6 Predictive Analytics
As the name suggests predictive analytics, “predicts” a customer’s future financial condition. The AI algorithm predicts what will be a customer’s financial condition if he/she will continue to spend and invest money like the way he/she is doing. The algorithm can also act as a personal financial advisor to a customer by providing them advice as to how he/she can improve his/her financial condition.
7 Transaction Data Enrichment
Understanding transaction data can be difficult for a person who is spending and receiving money multiple times a day, such as a merchant. Transaction Data Enrichment or TDE works the way it sounds. It transforms the difficult-to-understand transaction information into easy-to-understand. It helps customers monitor things like credit scoring, budgeting, spending habits, analyzing and predicting the spending and earnings of the future.
8 Fraud Identification
Both the number of global transactions and amount in a single global transaction is increasing like a grapevine, and so is the threat of online fraud. According to McAfee, among the total $600 billion cyber theft, a massive part of it is of online fraud accounts. The traditional online fraud detecting algorithm took only a few data points into consideration, whereas AI-based algorithms consider much more data points to identify fraud. Such an algorithm helped payments giant MasterCard to reduce fraudulent activities by 50%.
9 Smart Loans
Banks provide loans to their customers based on a credit-scoring system. It takes into account their banking history, income, tax payments, and more. But, for customers who have all their financial information well-recorded get an edge.

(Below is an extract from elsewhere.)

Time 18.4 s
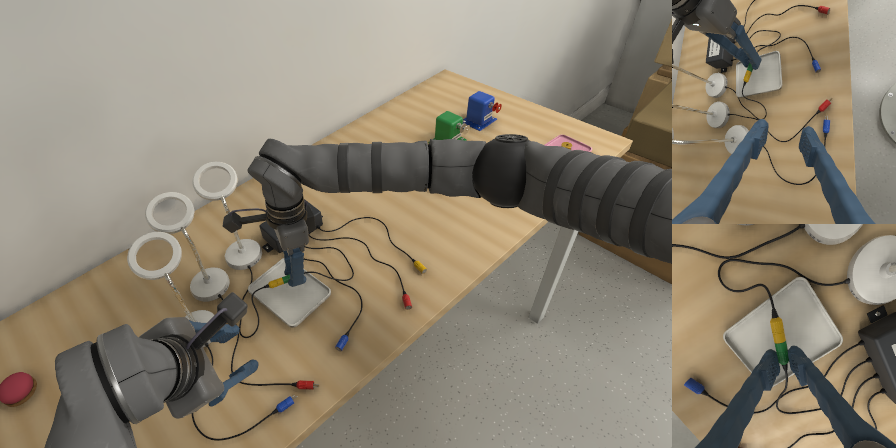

However, a majority of loan seekers who are underbanked do not have their financial information into bank records.
The new AI-based credit scoring system will collect wealth data from the smartphones of underbanked customers to identify their creditworthiness. These alternative data points will provide new means for such customers to access credit from the financial institutions.
10 Personalized Wealth Management
There are many wealth management applications available on play store and app store that help customers to manage their wealth. As these apps leverage a customer’s bank account details, banks are planning to steal their customers by introducing in-app personalized wealth management system. These AI-powered advisors continuously learn from our financial activities and provide the best advice to customers, similar to what a relationship manager would do.
Conclusion
A digital revolution is coming in the banking and finance sector with AI. The main aim to introduce AI in banking and finance is to deliver delightful customer experiences. It helps customers to focus on the things that matter the most rather than understanding various banking jargons and processes. Experts predict that the future of AI-based banking mobile app development services is brighter than most of us think.